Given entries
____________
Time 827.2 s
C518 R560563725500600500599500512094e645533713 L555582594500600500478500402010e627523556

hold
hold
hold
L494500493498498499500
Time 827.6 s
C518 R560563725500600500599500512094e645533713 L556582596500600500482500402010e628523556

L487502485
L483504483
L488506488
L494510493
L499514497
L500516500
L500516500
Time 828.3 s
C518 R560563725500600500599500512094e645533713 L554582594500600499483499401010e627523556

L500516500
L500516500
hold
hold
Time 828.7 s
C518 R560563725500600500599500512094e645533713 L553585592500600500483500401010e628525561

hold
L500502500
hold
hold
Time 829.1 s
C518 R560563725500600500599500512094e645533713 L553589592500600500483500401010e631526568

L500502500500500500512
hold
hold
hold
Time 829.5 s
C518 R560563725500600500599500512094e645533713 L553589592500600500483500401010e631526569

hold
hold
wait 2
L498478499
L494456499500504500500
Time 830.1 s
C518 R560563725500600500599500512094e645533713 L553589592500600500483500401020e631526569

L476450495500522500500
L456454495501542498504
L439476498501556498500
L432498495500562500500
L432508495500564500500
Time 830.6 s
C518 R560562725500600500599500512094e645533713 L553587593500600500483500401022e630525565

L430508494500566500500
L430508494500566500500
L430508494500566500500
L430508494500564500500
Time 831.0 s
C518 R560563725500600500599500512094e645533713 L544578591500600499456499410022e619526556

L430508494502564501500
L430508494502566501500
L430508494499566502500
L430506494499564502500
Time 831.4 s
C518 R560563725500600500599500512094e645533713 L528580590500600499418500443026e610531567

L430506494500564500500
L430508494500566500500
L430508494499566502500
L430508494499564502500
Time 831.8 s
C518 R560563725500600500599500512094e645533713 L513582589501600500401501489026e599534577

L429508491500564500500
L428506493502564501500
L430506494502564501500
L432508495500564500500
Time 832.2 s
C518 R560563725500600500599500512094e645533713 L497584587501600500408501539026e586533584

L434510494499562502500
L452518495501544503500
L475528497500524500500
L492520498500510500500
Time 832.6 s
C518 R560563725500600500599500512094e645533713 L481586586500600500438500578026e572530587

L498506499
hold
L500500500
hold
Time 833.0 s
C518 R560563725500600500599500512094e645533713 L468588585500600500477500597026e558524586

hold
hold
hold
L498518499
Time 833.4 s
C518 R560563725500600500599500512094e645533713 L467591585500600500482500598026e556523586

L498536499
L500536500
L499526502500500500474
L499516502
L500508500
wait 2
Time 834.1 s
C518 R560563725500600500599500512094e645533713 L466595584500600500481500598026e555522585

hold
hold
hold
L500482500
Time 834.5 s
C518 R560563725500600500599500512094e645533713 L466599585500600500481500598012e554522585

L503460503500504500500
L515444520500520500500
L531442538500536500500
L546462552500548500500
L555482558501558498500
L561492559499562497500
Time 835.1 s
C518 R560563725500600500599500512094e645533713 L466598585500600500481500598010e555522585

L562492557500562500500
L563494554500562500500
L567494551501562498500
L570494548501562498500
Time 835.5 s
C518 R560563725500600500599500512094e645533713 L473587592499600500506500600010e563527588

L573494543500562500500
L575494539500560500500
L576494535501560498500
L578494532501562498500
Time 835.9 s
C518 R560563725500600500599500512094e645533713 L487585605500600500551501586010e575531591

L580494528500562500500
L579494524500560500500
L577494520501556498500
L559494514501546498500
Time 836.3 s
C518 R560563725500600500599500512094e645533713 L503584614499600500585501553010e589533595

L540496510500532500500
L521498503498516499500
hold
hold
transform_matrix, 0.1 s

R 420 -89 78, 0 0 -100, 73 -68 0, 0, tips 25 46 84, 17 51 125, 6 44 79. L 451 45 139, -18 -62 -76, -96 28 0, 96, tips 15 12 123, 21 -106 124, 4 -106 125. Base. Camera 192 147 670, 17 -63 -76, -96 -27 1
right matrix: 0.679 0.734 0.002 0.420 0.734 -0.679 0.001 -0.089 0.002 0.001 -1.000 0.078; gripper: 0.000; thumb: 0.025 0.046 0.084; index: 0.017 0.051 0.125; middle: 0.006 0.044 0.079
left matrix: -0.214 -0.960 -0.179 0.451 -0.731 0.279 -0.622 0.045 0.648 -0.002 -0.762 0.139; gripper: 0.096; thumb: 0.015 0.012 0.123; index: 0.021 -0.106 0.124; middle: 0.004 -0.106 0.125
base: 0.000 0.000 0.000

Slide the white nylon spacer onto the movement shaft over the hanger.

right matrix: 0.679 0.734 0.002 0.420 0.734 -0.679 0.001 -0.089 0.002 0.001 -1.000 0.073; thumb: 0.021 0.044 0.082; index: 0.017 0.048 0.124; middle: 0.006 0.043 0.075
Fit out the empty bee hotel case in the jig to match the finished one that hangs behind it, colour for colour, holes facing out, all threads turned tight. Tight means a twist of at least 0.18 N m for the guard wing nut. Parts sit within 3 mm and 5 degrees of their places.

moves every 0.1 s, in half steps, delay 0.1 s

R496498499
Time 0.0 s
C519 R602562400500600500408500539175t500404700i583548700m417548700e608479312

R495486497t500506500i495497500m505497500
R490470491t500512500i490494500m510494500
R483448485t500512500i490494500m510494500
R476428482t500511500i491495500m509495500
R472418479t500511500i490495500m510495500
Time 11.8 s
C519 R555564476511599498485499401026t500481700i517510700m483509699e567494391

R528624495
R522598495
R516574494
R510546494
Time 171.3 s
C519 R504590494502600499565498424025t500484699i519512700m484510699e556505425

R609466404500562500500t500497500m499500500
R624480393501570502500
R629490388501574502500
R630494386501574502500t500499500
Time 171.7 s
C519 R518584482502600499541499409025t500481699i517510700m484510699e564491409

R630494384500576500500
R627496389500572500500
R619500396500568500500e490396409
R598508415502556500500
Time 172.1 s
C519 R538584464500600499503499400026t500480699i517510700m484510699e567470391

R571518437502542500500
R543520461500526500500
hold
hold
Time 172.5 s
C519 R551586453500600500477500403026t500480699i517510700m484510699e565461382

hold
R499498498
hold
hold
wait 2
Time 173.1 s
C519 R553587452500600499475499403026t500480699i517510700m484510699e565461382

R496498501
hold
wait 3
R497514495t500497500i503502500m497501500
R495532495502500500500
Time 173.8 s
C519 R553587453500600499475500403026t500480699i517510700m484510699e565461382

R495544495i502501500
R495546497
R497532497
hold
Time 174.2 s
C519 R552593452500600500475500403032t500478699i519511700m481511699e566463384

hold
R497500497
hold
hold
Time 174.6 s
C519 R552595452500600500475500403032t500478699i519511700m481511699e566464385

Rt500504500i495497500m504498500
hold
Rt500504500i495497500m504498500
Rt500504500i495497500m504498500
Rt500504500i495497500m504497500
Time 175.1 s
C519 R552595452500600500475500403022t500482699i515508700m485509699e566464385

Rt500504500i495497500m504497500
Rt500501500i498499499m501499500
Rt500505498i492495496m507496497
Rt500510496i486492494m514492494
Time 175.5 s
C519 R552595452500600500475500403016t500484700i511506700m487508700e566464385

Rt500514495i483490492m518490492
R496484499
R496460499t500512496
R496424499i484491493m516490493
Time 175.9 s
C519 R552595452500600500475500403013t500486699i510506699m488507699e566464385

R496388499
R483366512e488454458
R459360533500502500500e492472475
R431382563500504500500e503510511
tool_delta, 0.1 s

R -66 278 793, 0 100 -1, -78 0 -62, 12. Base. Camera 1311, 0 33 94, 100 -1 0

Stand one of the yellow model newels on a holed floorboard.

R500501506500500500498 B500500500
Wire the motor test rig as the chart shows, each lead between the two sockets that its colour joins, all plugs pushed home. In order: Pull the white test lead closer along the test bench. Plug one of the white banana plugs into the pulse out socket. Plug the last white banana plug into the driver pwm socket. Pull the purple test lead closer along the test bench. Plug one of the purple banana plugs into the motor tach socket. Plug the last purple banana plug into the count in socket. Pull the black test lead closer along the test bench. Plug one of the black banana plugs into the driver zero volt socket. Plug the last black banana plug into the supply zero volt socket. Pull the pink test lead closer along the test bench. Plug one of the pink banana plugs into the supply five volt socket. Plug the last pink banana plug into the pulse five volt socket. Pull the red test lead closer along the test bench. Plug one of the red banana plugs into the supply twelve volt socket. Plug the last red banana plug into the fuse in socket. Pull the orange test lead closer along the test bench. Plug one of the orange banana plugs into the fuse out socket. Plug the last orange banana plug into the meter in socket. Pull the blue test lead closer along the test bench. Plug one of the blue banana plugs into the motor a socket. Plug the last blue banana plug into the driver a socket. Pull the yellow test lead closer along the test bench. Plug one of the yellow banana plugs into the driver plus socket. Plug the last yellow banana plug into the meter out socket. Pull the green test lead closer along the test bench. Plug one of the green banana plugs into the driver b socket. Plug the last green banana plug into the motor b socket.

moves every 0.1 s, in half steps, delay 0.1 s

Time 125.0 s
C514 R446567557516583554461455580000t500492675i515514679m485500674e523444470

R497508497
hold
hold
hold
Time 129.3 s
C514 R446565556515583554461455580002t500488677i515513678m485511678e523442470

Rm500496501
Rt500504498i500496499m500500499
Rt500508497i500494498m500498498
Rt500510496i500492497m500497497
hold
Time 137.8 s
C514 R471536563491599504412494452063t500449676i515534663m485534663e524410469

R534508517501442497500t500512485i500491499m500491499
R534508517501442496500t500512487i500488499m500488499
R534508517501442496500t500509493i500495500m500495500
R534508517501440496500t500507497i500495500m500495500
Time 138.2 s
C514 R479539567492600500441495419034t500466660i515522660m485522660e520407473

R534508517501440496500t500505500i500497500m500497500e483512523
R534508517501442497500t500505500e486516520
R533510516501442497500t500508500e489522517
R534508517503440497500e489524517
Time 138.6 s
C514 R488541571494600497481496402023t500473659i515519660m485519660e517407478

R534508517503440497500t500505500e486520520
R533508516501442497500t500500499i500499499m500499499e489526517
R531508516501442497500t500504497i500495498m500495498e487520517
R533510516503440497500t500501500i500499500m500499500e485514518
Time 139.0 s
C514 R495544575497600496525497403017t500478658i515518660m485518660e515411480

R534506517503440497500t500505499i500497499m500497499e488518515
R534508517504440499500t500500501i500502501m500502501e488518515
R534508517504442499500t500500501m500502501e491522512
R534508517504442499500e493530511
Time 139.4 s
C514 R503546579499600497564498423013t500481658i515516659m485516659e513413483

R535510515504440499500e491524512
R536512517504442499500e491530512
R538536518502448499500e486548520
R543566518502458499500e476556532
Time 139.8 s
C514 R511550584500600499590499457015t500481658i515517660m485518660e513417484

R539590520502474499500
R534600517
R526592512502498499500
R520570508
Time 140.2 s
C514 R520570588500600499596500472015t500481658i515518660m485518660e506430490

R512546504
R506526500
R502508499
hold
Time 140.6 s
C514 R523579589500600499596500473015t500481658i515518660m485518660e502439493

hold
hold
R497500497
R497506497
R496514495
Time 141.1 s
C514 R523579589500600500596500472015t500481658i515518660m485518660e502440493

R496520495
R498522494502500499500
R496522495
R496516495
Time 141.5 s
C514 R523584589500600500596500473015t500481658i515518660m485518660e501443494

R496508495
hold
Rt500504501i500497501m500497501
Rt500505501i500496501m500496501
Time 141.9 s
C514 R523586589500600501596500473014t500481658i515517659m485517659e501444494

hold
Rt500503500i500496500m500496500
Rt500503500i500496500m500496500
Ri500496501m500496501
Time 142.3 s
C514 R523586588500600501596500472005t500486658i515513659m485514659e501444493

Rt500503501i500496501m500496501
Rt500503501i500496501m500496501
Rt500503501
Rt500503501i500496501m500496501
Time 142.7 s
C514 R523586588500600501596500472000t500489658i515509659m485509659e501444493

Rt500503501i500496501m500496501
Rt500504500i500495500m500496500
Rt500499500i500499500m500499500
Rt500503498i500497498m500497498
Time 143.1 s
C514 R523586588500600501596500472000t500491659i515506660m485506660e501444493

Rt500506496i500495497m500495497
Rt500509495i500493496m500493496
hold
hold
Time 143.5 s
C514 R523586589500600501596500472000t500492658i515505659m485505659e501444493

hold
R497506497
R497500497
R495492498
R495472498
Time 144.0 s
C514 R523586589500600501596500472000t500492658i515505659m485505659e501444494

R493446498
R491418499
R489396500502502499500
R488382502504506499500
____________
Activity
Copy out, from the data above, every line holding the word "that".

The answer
Fit out the empty bee hotel case in the jig to match the finished one that hangs behind it, colour for colour, holes facing out, all threads turned tight. Tight means a twist of at least 0.18 N m for the guard wing nut. Parts sit within 3 mm and 5 degrees of their places.
Wire the motor test rig as the chart shows, each lead between the two sockets that its colour joins, all plugs pushed home. In order: Pull the white test lead closer along the test bench. Plug one of the white banana plugs into the pulse out socket. Plug the last white banana plug into the driver pwm socket. Pull the purple test lead closer along the test bench. Plug one of the purple banana plugs into the motor tach socket. Plug the last purple banana plug into the count in socket. Pull the black test lead closer along the test bench. Plug one of the black banana plugs into the driver zero volt socket. Plug the last black banana plug into the supply zero volt socket. Pull the pink test lead closer along the test bench. Plug one of the pink banana plugs into the supply five volt socket. Plug the last pink banana plug into the pulse five volt socket. Pull the red test lead closer along the test bench. Plug one of the red banana plugs into the supply twelve volt socket. Plug the last red banana plug into the fuse in socket. Pull the orange test lead closer along the test bench. Plug one of the orange banana plugs into the fuse out socket. Plug the last orange banana plug into the meter in socket. Pull the blue test lead closer along the test bench. Plug one of the blue banana plugs into the motor a socket. Plug the last blue banana plug into the driver a socket. Pull the yellow test lead closer along the test bench. Plug one of the yellow banana plugs into the driver plus socket. Plug the last yellow banana plug into the meter out socket. Pull the green test lead closer along the test bench. Plug one of the green banana plugs into the driver b socket. Plug the last green banana plug into the motor b socket.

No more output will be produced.